Semanas atrás pareció que la región Andina estaba regresando al pasado. A esa época en la que su marca distintiva era la permanente inestabilidad institucional y la turbulencia política. A la época del “autogolpe” de Alberto Fujimori en Perú, y de las presidencias “efímeras” en Ecuador -Abdalá Bucaram, Jamil Mahuad, Lucio Gutiérrez-. Pero la historia no se repite; aunque con cierta frecuencia rima, como lo dijo con su lucidez característica el gran escritor estadounidense Mark Twain.
Resistir a la poderosa tentación de simplificar el presente hasta el punto de hacerlo un mero eco del pasado, y abstenerse prudentemente de atribuirle a un único factor un valor absoluto de causalidad, son principios que deben orientar la labor del historiador y, por extensión, cambiando lo que hay que cambiar, del analista político. En el terreno que les es más propio, nunca hay una única causa que, por sí sola, haya producido jamás un resultado determinado. Así mismo, por muy semejantes que parezcan dos acontecimientos, la distancia que entre ellos impone el paso del tiempo le imprime a cada uno su propia especificidad. A veces, la diferencia específica es de tal naturaleza y profundidad, que los hace simplemente incomparables -cuando no es así por razón de su propia semejanza-.
“Lo del Perú fue apenas un ataque de hipo”, dijo alguien a propósito de lo ocurrido en ese país, y de la fugaz presidencia - no presidencia de Mercedes Aráoz, que tuvo el buen juicio de renunciar con la misma celeridad con la que se vio elevada a una magistratura que no le correspondía, por voluntad de un Congreso tan disuelto como desprestigiado, secuestrado por una mayoría fujimorista aparentemente consagrada a la defensa del interés de sus caudillos. Un ataque de hipo que se resolvió con relativa tranquilidad, acabó reforzando la popularidad del presidente Vizcarra, y legitimando las elecciones anticipadas promovidas por su Gobierno, de las cuales, no obstante, resultará una suerte de Congreso lisiado, elegido por un año, sin posibilidad de reelección.
Lo de Ecuador, en cambio, fue casi un infarto. Un infarto al cual ha podido sobrevivir, pero que deja un balance bastante negativo para todos los involucrados. En efecto: el país en su conjunto tendrá que asumir, como siempre ocurre en estos casos, los costos de la parálisis y el caos de varios días. A su vez, el Gobierno de Lenin Moreno tendrá que sufragar los de haber adoptado medidas draconianas -que van mucho más allá de la eliminación de los subsidios a los combustibles-, sin ninguna gradualidad ni mecanismos paliativos, para luego acabar reculando al fragor de la movilización y la presión de algunos sectores sociales.

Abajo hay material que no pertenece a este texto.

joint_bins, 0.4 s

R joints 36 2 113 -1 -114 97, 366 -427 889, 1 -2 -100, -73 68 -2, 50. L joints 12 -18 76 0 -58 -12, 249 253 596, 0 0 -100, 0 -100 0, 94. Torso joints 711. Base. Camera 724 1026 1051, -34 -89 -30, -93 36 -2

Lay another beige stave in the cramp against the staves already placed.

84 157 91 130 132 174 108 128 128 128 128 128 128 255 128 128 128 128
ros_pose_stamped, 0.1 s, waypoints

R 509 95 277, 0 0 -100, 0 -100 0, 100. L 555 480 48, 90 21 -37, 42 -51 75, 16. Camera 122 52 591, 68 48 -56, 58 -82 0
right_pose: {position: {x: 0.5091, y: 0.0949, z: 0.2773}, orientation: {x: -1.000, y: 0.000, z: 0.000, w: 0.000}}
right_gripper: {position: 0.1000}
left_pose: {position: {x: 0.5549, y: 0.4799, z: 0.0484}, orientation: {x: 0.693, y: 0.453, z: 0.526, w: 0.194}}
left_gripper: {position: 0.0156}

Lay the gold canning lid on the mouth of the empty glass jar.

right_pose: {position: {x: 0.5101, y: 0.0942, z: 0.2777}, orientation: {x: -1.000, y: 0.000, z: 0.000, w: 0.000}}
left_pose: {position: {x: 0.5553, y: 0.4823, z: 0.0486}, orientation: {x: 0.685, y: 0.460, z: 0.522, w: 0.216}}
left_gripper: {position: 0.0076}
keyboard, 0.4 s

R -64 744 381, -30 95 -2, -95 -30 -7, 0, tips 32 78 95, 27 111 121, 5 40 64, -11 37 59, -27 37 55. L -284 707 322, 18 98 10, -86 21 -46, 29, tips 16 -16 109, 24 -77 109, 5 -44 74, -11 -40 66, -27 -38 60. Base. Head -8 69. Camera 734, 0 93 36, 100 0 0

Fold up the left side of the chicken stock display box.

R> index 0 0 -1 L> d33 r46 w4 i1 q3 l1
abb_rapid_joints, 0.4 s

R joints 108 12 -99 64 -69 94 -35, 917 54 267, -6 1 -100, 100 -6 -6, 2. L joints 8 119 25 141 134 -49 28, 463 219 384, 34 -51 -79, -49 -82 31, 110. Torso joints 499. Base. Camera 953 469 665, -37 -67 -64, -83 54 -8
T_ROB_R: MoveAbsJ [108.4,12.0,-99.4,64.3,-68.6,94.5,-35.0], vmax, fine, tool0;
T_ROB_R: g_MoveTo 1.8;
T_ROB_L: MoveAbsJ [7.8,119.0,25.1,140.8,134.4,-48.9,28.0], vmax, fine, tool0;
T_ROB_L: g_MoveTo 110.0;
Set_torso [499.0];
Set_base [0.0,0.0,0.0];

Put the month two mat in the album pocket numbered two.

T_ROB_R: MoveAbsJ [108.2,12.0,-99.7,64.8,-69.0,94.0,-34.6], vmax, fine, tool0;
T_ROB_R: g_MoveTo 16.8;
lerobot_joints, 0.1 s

Los indígenas -desde hace años actores políticos de primer orden, hasta el punto de haber constituido prácticamente un Estado dentro del Estado-, tendrán que saldar cuentas con la violencia que, incluso sin que les sea directamente atribuible, infiltró la movilización y acaso se alimentó del discurso y los gestos, de las palabras y las acciones, de algunos de sus líderes. Y todos por igual, ante el hecho de que no adoptar las reformas y los ajustes necesarios compromete seriamente las perspectivas de la economía ecuatoriana, que por ahora han quedado secuestradas por la imprudencia política del Gobierno y por las reivindicaciones particulares de una parte de la población.
Parecido, pero distinto; no una repetición, sino una rima, lo ocurrido en Perú y Ecuador pone en evidencia una receta de inestabilidad que fácilmente podría presentarse en otros países de América Latina, aunque en cada uno condimentada con los sabores locales.
Por un lado, el legado tóxico de alguna forma de caudillismo más o menos autoritario y en todo caso, iliberal. Adicionalmente, una fragmentación irresuelta al interior de la sociedad, alimentada por ese mismo legado tóxico que a su vez, en una suerte de simbiosis, medra gracias a ella. Todo ello combinado con una institucionalidad parcialmente funcional pero en el fondo relativamente débil, en medio de una coyuntura económica compleja, y contra el telón de fondo del oportunismo no sólo de algunos actores políticos locales sino incluso de otros a quienes, más allá de su fortaleza o debilidad, conviene, por varias razones, que aflore la inestabilidad más allá de sus fronteras.